I’ve been writing about the divergence between the fundamentals of our businesses that we are invested in versus the stock prices due to a recent market panic.  To dive deeper into this I wanted to touch on General Motors common stock.  This is a position we have done well in over the years through the sales of puts, purchase of stock, and sales of covered calls.  Currently, the stock trades at about $30 per share, after dropping below that price recently.  Just today the company raised its earnings forecast for 2016 by 25 cents per share, to adjusted earnings per share of $5.25-$5.75.  On the high side that puts the stock right around 5.2 times forward earnings, which is absurdly cheap.  In addition to this, the company raised its stock buyback from $5 billion to $9 billion.  The company is able to do this because it is in the best financial condition in decades.  This is not the same GM that existed prior to the Financial Crisis.  Costs are far lower as is the breakeven level at which the company will be profitable.  I do believe North American auto sales likely peaked in 2015 but Europe and South America have major room for improvement, and 2016 should be a pretty strong year overall.

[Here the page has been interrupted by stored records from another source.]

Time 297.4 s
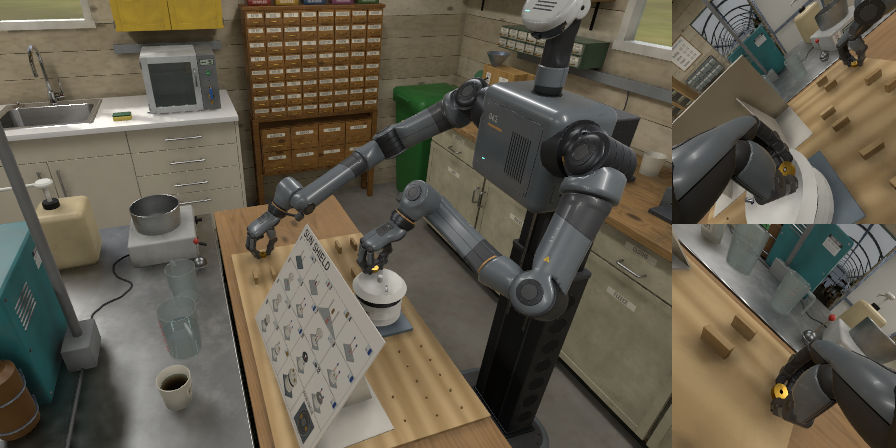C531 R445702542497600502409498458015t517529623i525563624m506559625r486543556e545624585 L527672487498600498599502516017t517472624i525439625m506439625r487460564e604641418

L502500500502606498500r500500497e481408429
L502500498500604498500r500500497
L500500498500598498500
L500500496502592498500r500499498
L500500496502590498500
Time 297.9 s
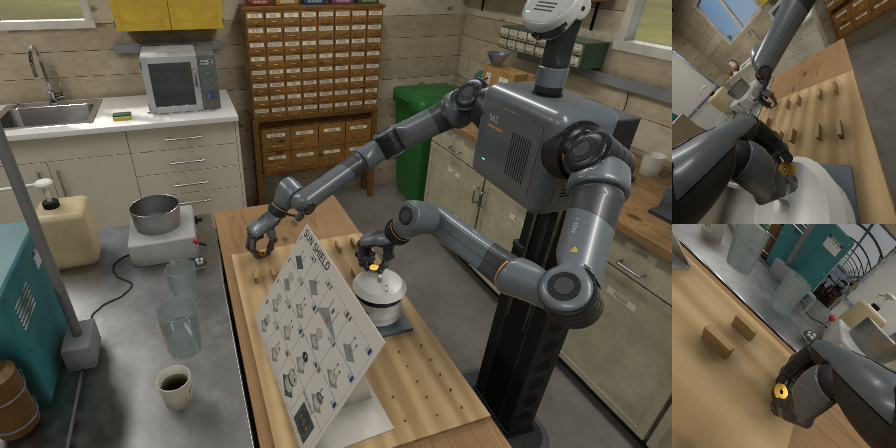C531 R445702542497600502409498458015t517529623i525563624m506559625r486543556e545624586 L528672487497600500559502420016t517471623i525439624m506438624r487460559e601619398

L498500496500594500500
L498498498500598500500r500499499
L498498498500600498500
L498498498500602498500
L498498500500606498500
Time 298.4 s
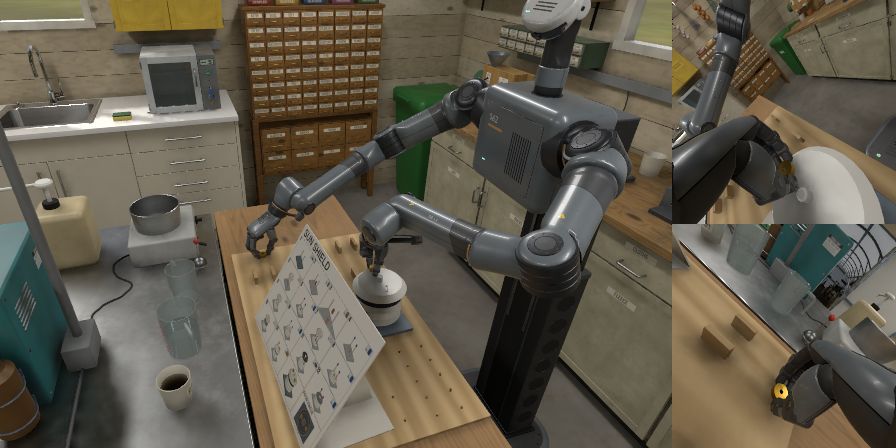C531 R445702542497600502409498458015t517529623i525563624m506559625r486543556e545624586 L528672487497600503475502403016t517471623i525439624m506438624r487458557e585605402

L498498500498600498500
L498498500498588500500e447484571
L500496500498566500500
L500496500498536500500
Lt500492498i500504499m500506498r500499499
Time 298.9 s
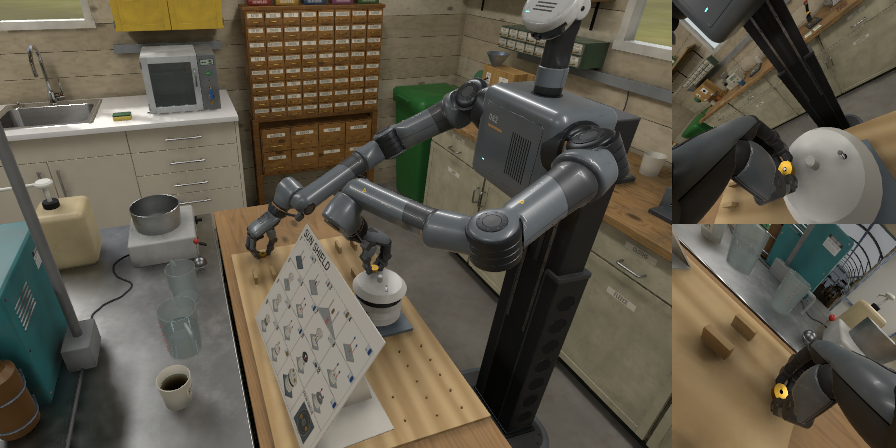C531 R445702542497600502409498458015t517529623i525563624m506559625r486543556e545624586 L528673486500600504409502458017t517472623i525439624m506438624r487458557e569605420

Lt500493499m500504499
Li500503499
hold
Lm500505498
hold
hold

Stock buybacks at current prices are the best use of capital, as it increases our per-share ownership of the company.  GM also raised its quarterly dividend to 38 cents from 36 cents.  That means the current dividend yield is just above 5%!  Now through selling puts that have either expired or that we have exited profitably we have generated income.   On the puts we’ve still held and are likely to be exercised on, we are getting in at prices that we deem to be highly attractive and now we have all the upside or downside that comes with the stock, including the big dividend. On our long stock and the stock that we will be owning due to being exercised on sold put options, we will have the opportunity to sell calls.  This allows us to set the price at which we are willing to sell the stock and for doing that we can collect additional income.  On a cheap 5% yielding stock, it is not hard to see double digit per annum upside potential in what is still a fairly pricey market.

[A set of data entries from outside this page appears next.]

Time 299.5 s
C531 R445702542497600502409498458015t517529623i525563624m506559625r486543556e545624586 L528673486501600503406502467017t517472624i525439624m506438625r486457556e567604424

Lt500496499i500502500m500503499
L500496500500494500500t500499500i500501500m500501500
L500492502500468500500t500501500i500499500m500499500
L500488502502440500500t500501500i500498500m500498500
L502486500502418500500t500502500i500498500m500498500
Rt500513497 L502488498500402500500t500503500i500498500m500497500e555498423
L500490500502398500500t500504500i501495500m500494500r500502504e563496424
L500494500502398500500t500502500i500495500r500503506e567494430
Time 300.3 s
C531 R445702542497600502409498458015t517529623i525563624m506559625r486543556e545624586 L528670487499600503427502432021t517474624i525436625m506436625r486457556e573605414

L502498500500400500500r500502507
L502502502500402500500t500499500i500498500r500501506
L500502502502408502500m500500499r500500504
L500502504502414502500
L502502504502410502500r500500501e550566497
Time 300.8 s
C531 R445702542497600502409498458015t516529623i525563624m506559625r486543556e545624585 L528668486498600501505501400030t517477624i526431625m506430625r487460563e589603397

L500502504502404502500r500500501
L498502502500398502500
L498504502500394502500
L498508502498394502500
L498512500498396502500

At T&T Capital Management, we are not invested in just the market.  We are invested in individual securities and we take concentrated positions ranked by our highest conviction opportunities.  This is no different than the way that Warren Buffett  managed his investment partnership when he generated his most explosive returns of his career.  It does lead to more volatility from time to time but that goes both ways and is not something that should be unexpected.  We don’t need an incredible stock market to do well.  We just need our companies to perform the way they should.  With our current positions, barring an immensely severe recession, we should do very well over the next 3-5 years. While the overall market needs strong earnings growth or multiple expansion, both of which are unlikely to occur in the short-term. We just need the world not to blow up.  Banks below tangible book value, leading auto manufacturers at 5 times earnings, it is rare you get stocks that are so cheap.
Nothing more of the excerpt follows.